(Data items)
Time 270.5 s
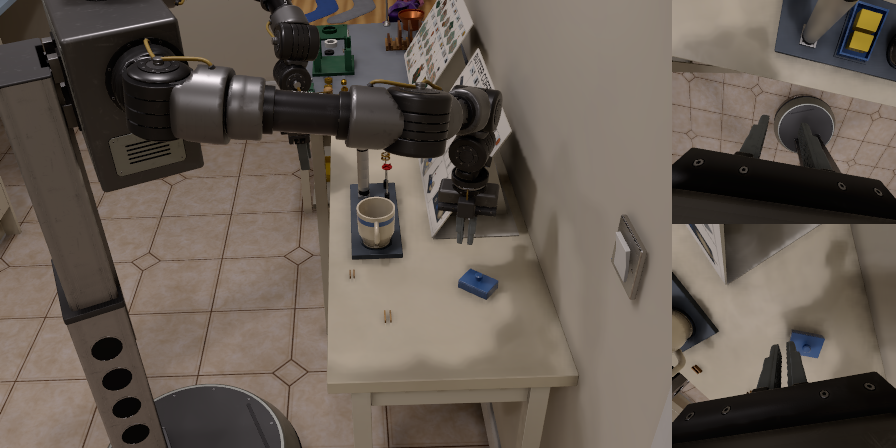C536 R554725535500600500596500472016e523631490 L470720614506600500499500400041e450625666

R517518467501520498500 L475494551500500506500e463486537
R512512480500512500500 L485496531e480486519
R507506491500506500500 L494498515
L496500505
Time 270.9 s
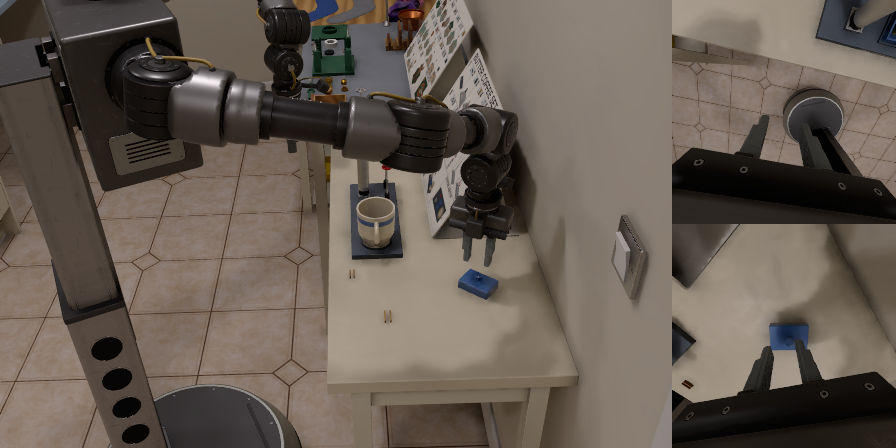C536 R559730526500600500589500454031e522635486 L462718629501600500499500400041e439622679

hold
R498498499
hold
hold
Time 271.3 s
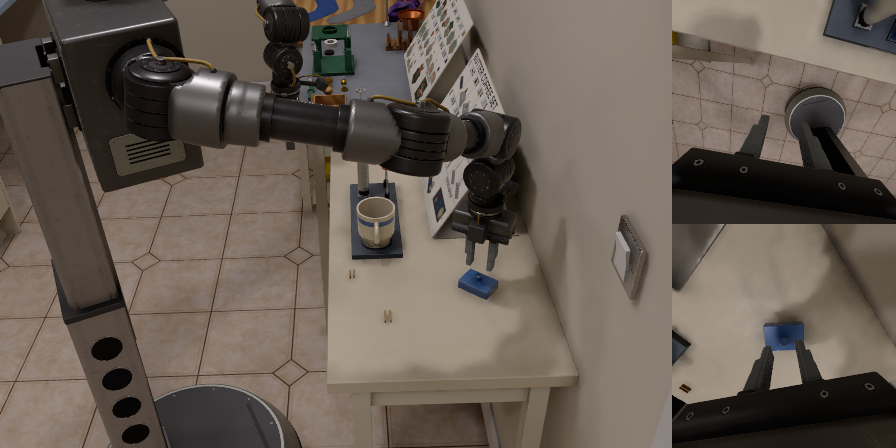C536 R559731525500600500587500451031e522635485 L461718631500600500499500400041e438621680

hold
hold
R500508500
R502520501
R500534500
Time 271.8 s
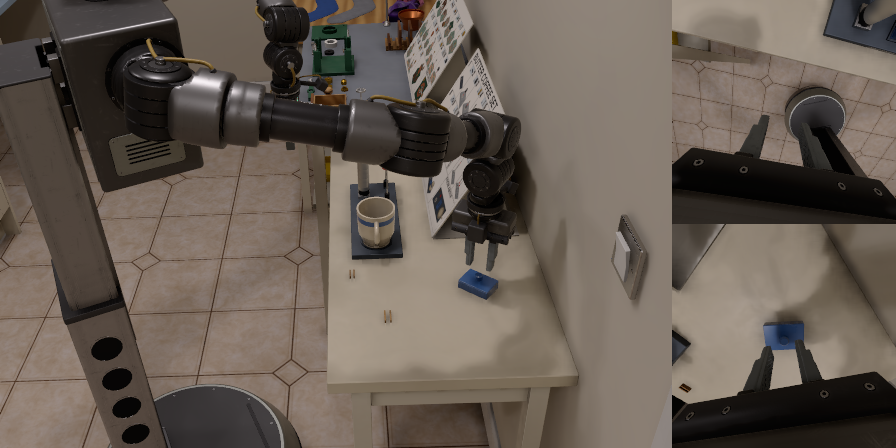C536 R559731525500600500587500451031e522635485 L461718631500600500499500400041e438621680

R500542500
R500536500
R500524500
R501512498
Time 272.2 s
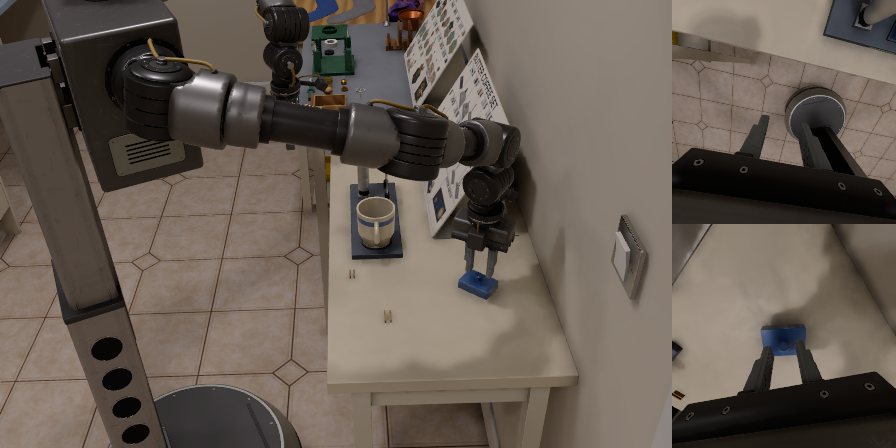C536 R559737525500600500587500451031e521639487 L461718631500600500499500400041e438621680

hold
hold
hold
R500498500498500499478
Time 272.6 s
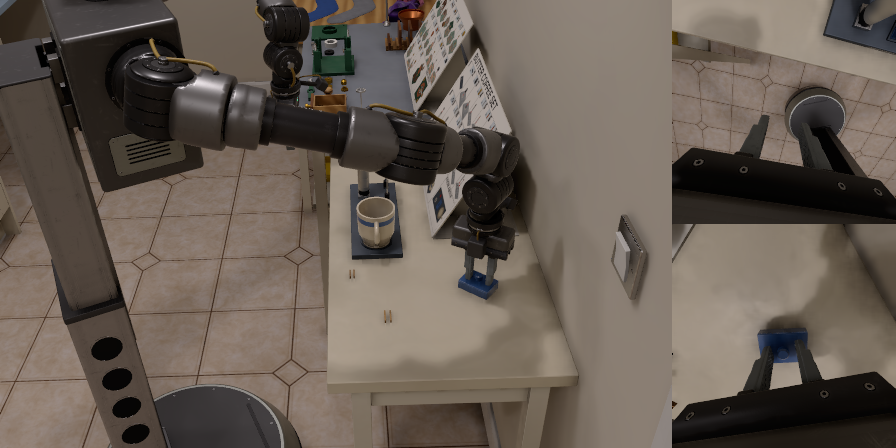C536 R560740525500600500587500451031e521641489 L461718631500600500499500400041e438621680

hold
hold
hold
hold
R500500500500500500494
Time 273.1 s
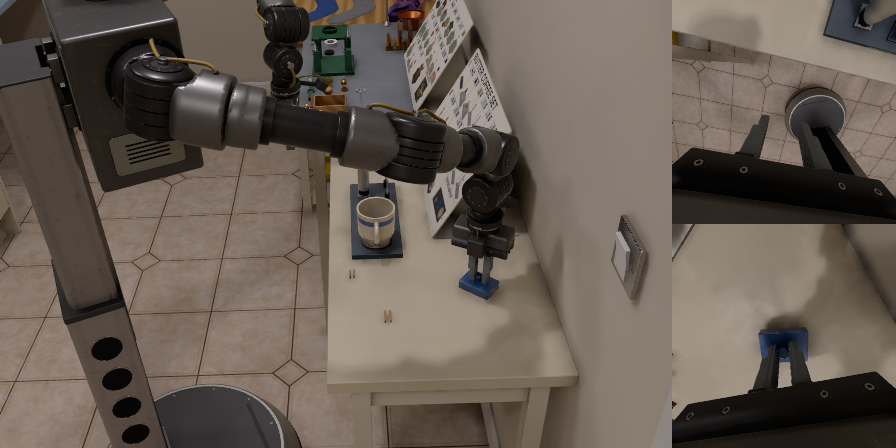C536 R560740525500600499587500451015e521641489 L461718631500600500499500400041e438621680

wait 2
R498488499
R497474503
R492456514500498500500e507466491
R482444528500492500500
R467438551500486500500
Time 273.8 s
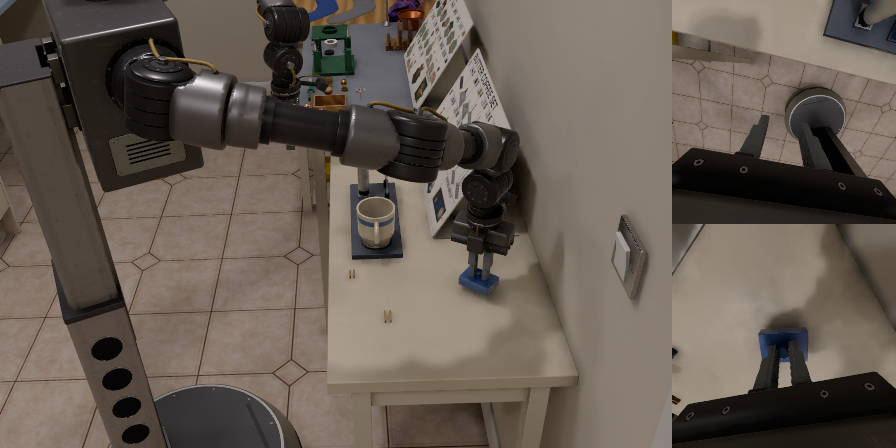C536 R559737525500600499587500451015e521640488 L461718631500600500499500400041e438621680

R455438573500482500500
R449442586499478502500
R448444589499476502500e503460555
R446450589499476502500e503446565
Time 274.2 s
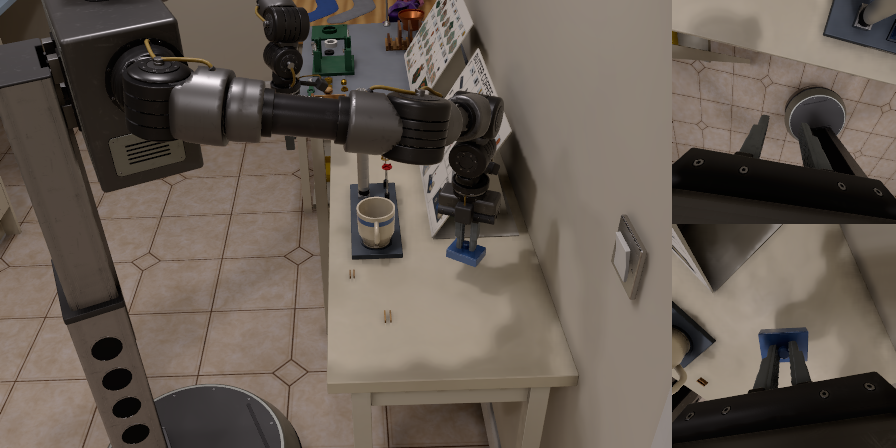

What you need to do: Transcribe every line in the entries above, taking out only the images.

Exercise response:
Time 270.5 s
C536 R554725535500600500596500472016e523631490 L470720614506600500499500400041e450625666

R517518467501520498500 L475494551500500506500e463486537
R512512480500512500500 L485496531e480486519
R507506491500506500500 L494498515
L496500505
Time 270.9 s
C536 R559730526500600500589500454031e522635486 L462718629501600500499500400041e439622679

hold
R498498499
hold
hold
Time 271.3 s
C536 R559731525500600500587500451031e522635485 L461718631500600500499500400041e438621680

hold
hold
R500508500
R502520501
R500534500
Time 271.8 s
C536 R559731525500600500587500451031e522635485 L461718631500600500499500400041e438621680

R500542500
R500536500
R500524500
R501512498
Time 272.2 s
C536 R559737525500600500587500451031e521639487 L461718631500600500499500400041e438621680

hold
hold
hold
R500498500498500499478
Time 272.6 s
C536 R560740525500600500587500451031e521641489 L461718631500600500499500400041e438621680

hold
hold
hold
hold
R500500500500500500494
Time 273.1 s
C536 R560740525500600499587500451015e521641489 L461718631500600500499500400041e438621680

wait 2
R498488499
R497474503
R492456514500498500500e507466491
R482444528500492500500
R467438551500486500500
Time 273.8 s
C536 R559737525500600499587500451015e521640488 L461718631500600500499500400041e438621680

R455438573500482500500
R449442586499478502500
R448444589499476502500e503460555
R446450589499476502500e503446565
Time 274.2 s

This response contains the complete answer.